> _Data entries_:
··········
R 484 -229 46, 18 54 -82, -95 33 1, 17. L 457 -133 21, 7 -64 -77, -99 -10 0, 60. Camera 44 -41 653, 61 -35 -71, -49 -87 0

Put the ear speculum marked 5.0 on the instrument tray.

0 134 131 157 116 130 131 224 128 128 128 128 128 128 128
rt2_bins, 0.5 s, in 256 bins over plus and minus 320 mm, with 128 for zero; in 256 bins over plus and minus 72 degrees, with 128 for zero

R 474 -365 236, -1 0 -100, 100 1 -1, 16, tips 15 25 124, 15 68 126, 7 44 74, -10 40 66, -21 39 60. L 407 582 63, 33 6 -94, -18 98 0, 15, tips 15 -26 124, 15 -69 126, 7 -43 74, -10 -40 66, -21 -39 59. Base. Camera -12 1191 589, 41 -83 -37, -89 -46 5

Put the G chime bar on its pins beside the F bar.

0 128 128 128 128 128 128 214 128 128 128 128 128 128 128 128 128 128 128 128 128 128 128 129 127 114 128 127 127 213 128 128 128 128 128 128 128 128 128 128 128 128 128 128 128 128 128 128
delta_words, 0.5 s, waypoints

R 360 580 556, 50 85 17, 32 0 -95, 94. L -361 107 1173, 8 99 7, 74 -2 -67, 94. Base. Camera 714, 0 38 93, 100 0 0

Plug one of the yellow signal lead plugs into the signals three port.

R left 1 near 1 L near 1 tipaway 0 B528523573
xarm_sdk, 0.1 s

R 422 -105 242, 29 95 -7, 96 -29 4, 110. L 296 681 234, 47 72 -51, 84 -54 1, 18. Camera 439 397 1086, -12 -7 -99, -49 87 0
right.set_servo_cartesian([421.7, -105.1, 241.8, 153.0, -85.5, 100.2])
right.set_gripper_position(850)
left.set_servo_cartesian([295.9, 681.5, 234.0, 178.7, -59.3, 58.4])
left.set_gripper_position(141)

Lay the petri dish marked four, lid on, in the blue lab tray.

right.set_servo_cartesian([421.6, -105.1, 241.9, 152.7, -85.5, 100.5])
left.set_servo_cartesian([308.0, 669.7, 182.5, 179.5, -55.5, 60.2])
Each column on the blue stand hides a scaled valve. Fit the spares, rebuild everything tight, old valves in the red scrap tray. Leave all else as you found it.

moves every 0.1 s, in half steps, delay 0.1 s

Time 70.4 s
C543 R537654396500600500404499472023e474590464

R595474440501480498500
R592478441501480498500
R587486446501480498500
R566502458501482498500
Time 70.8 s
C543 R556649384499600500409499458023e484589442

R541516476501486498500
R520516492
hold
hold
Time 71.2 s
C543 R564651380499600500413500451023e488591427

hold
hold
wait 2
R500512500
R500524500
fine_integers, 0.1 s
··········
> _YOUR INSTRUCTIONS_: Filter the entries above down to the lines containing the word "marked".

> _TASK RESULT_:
Put the ear speculum marked 5.0 on the instrument tray.
Lay the petri dish marked four, lid on, in the blue lab tray.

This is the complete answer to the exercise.